Die Bildsprache und der Symbolismus der Templer hat einen unglaublichen Reiz, besonders für Neofaschisten, Rechtsextreme und Islamhasser, die glauben, wir befänden uns in einem kosmischen Kampf der Zivilisationen zwischen dem Christentum und dem Islam. Ob nun Freimaurer oder mexikanische Drogenkartelle wie Los Caballeros Templarios – zahlreiche Leute haben den Symbolismus, die Regeln und die Überzeugungen der Templer zweckentfremdet, um ihre eigenen modernen Ziele zu verfolgen.
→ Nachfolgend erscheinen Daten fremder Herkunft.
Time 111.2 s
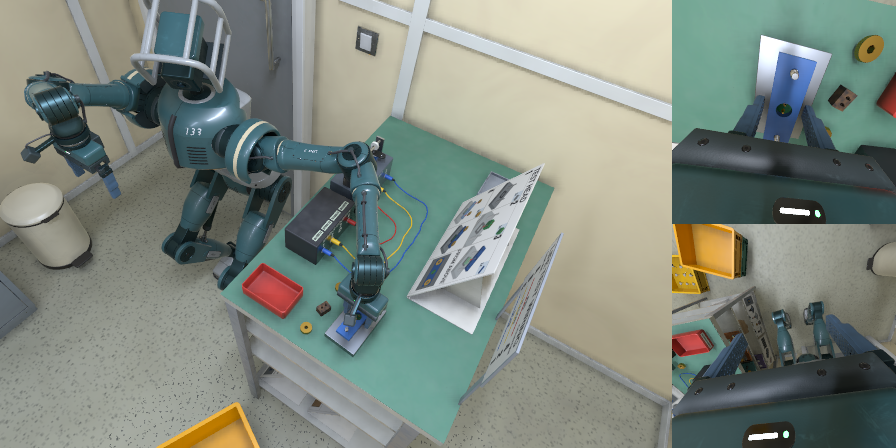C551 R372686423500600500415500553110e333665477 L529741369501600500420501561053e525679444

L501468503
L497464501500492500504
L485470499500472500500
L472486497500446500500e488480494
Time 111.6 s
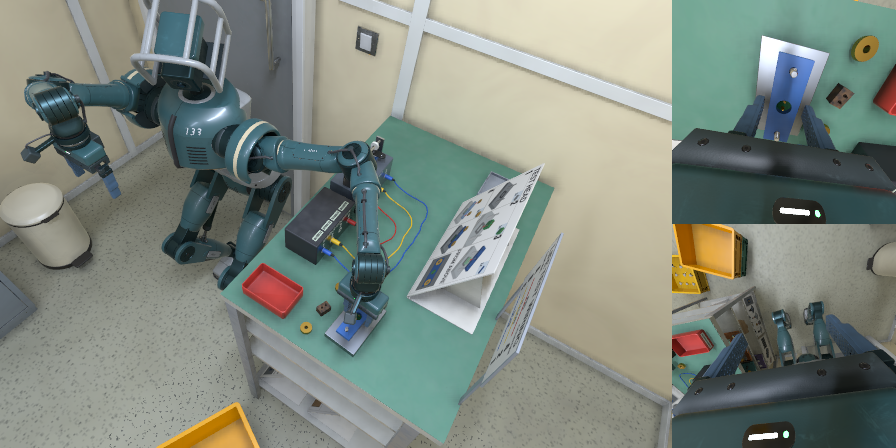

Die Templer inspirieren weiterhin Bücher, Filme und sogar Videospiele wie „Assassin‘s Creed“. Was glauben Sie, woran das liegt? Und was können wir von ihnen lernen?

In dieser unglaublichen Geschichte sind außergewöhnliche Mythen, Legenden und Symbolismus verwoben. Das fesselt das Interesse der Leute heute ebenso, wie es das zu Zeiten der Templer getan hat. Im 13. Jahrhundert platzierte der deutsche Dichter Wolfram von Eschenbach die Templer als Beschützer des Heiligen Grals im Herzen seines Artus-Epos „Parzival“. Sie symbolisieren etwas Exotisches, Sonderbares und Mysteriöses, das uns heute sowohl fremd als auch verlockend vertraut erscheint.

Dieses Interview wurde zugunsten von Länge und Deutlichkeit redigiert.